Biochemische Nachweisverfahren auf der Basis genetischer Regulationselemente: vom Reporterassay zum Repressor/DNA-Bindungstest

Abstract

In der vorliegenden Arbeit wurde auf der Grundlage von genetischen Regulationselementen ein in vivo Assay und vergleichend hierzu ein in vitro Assay entwickelt. Ein rekombinanter E. coli Stamm wurde beim in vivo Reporterassay zur Detektion von 4-CBA verwendet, der bei Anwesenheit von 4-CBA Luziferase exprimiert. Durch Immobilisierung dieses Stammes konnte ein einfaches und spezifisches Testverfahren im Mikrotiterplattenformat entwickelt werden. Mit den optimierten Immobilisierungsbedingungen und der Verwendung einer Membranmutante von E. coli konnte ein Detektionslimit von 28 µM 4-CBA in 200 min erreicht werden. Zusätzlich wurde ein von den Eigenschaften der Zelle unabhängiges in vitro Assaysystem entwickelt. Da der Mechanismus der Tetrazyklinresistenz in Bakterien bekannt war, wurde Tetrazyklin als Analyt ausgewählt. Im neu zu entwickelnden Assay sollte der durch Tetrazyklin induzierte Abfall des Repressors von der Operator DNA zur quantitativen Bestimmung von Tetrazyklin benutzt werden. Dazu wurde der Tet Repressor mit N-terminal oder C-terminal fusioniertem Tag und nativ in E. coli überexprimiert. Die Funktionalität der Repressoren wurde im Gel-Mobility-Shift Assay untersucht. Nur der Repressor ohne Tag sowie der Repressor mit einem durch Proteaseverdau abgespaltenem Tag zeigten volle biologische Aktivität. Im Hinblick auf eine spätere Assay-Entwicklung wurde der Einfluß eines enzymatischen Markers auf die Repressor/Operator-DNA-Bindung mit derselben Methode getestet. Daraus folgte eine Versuchsdurchführung für den Mikrotiterplatten-Assay. Diese beeinhaltete die Immobilisierung des Repressors, die Bindung von Tetrazyklin an diesen und die Bindung POD markierter Operator-DNA an tetrazyklinfreie Repressoren. Die Bestimmung der POD Aktivität ließ Rückschlüsse auf die vorhandene Tetrazyklinkonzentration zu. Da dieses Assayformat mit sehr großen Standardabweichungen verbunden war, wurden markerfreie Oberflächenplasmonresonanzmessungen vorgenommen.

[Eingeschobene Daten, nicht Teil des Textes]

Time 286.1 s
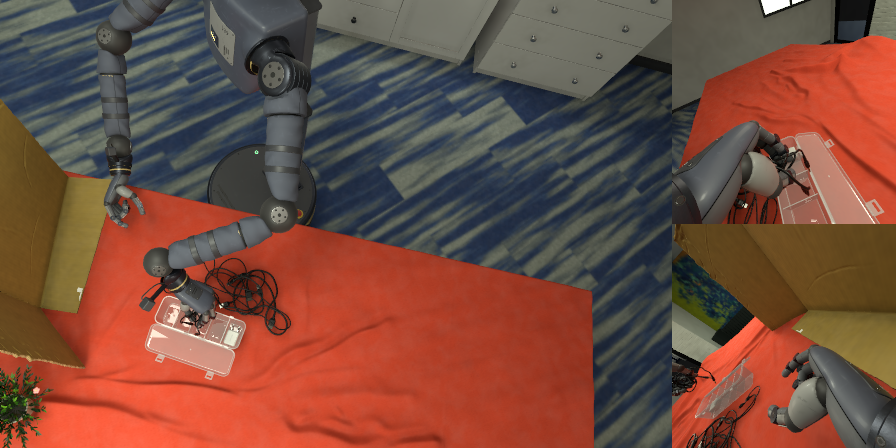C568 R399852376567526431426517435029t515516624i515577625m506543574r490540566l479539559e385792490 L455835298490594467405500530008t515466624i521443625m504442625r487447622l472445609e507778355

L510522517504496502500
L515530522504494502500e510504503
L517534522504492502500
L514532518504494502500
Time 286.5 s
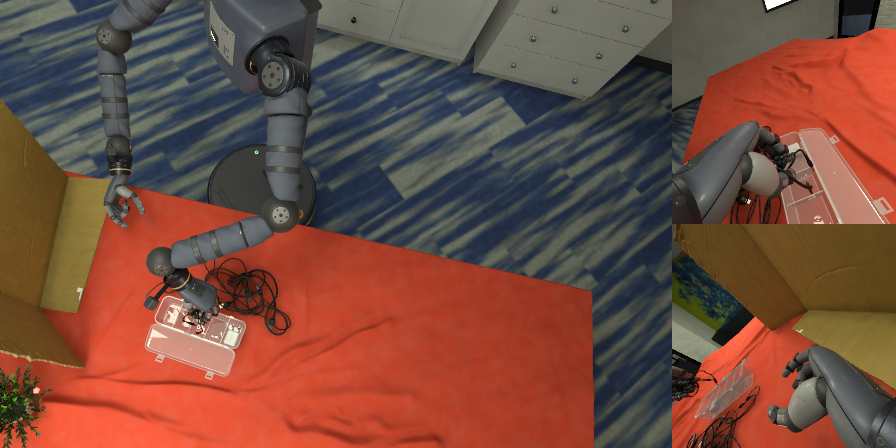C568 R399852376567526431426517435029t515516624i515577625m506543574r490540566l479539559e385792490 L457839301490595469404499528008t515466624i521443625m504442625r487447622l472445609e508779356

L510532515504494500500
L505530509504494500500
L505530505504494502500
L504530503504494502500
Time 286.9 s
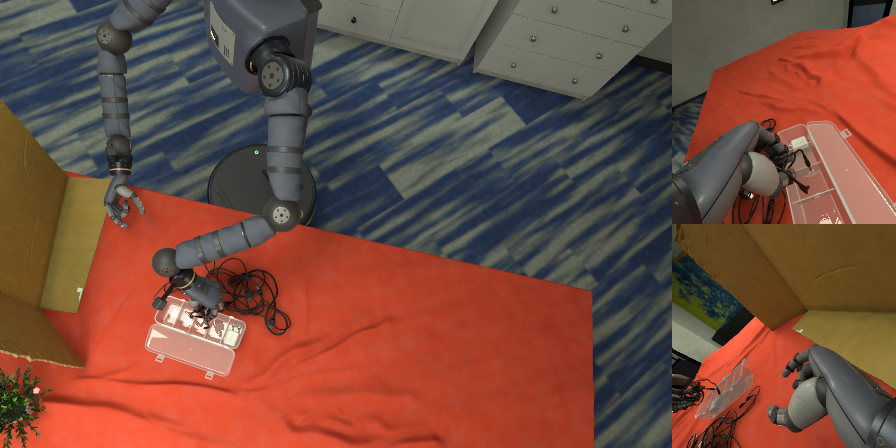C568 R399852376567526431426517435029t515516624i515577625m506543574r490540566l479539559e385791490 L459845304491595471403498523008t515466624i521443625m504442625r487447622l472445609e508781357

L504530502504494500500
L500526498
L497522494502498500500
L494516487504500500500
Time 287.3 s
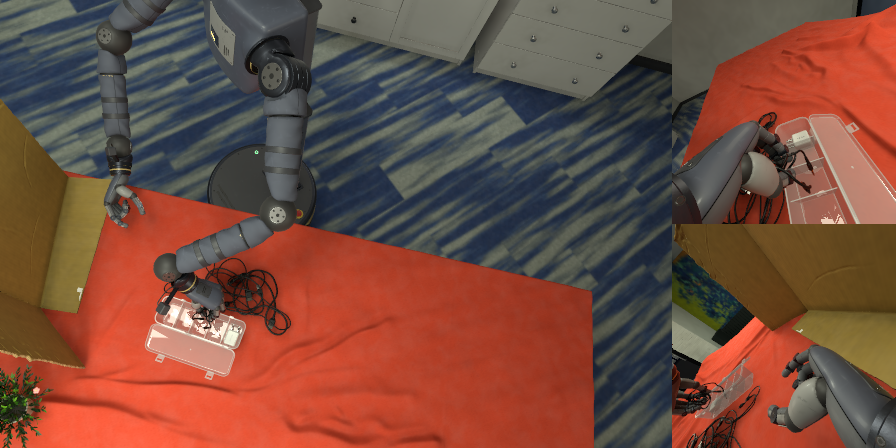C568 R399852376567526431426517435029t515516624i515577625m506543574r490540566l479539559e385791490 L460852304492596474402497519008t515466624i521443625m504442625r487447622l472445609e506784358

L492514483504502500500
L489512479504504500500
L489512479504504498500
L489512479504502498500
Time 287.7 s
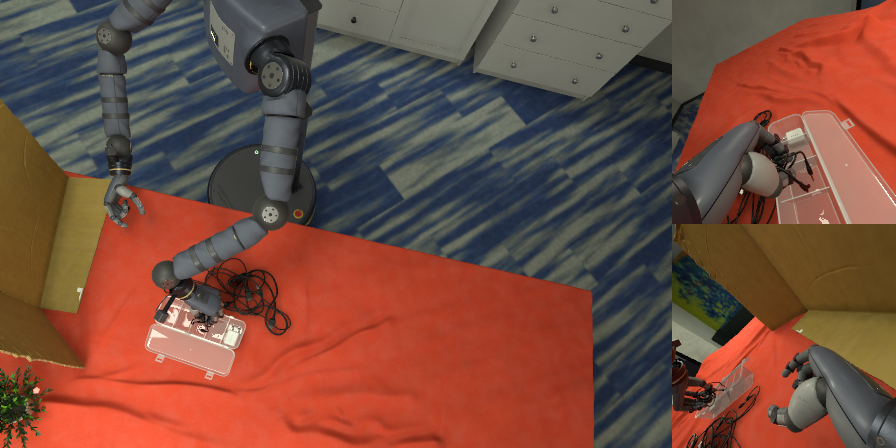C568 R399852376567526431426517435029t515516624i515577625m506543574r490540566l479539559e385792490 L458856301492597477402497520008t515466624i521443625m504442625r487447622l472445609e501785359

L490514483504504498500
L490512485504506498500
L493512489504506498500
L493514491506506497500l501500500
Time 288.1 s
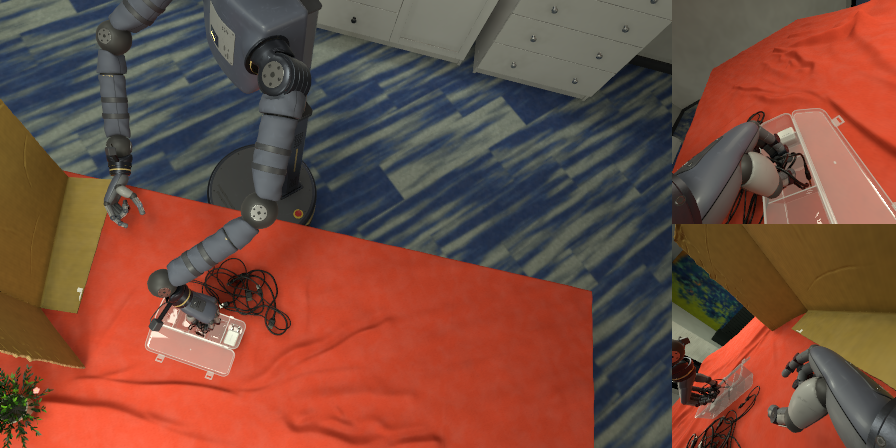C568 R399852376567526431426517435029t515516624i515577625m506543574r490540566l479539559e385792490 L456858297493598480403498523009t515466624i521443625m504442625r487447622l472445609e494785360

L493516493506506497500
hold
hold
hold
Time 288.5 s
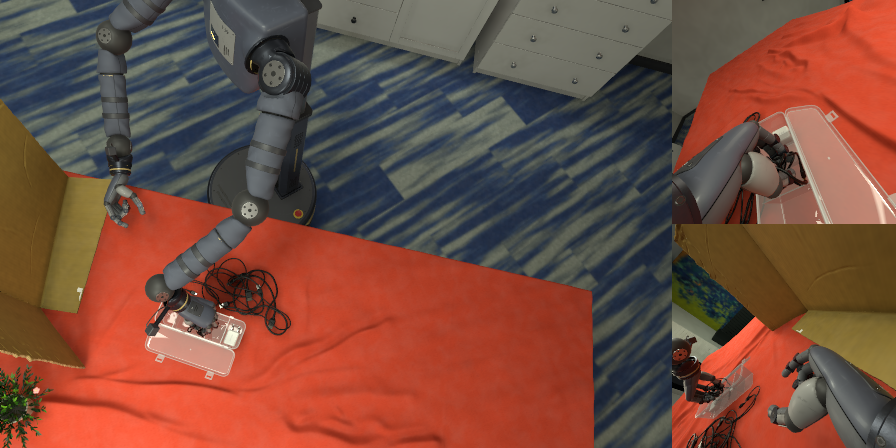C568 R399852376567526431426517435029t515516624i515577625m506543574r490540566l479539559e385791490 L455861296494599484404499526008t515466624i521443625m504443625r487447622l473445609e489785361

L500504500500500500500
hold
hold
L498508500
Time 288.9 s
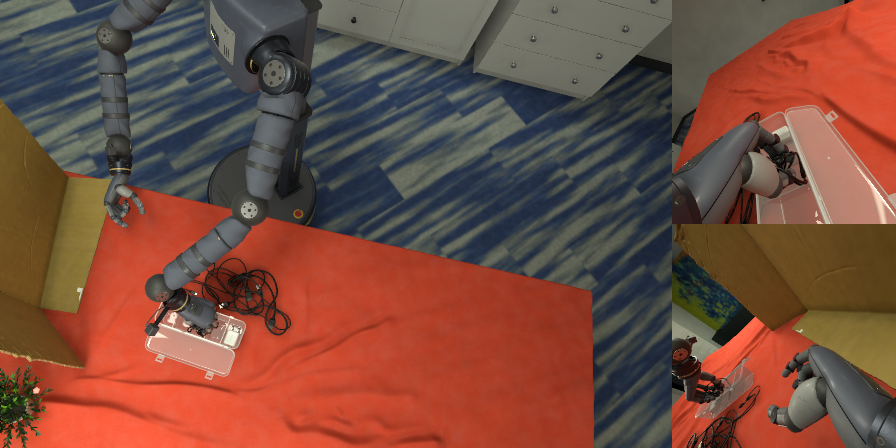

The aim of this study was the development of in vivo and in vitro test systems using genetic regulatory elements. The in vivo reporter assay detected 4-CBA with recombinant E. coli strains. These strains express luciferase in the presence of 4-CBA, which can be quantified by its enzymatic reaction. Immobilization of the microorganism provided a handy and specific microtiter plate assay. The optimized system had a detection limit of 4-CBA of 28 µM within 200 min using a membrane mutant strain of E. coli. The second objective was the development of a cell independent in vitro system. The development was based on the mechanism responsible for the tetracycline resistance in microorganisms using it for the detection of tetracycline. Tetracycline induces by its binding to the Tet repressor dissociation of the repressor from the operator. The assay was to use the release of the repressor from the operator by tetracycline to quantify the analyte. The Tet repressor was overexpressed in E. coli either without any tag or as N-terminal or C-terminal fusion to Streptag(II). The activity of these repressors was checked in gel-mobility-shift assays. All three obtained repressors could bind to the operator, but only the repressor without tag and the repressor with protease digested tag showed dissociation from the DNA after tetracycline addition. In light of the later assay development the influence of an enzymatic label at the end of the operator DNA fragment onto the binding of the repressor was studied as well using a gel-mobility-shift assay. Based on these results a microtiter plate format assay was tested. After immobilization of the repressor binding studies on enzymatic labeled operator DNA were performed. Using POD activity estimation of the tetracycline concentration was possible. Due to the high standard deviations later surface plasmon resonance was used to measure the binding capability of the label free operator DNA fragments.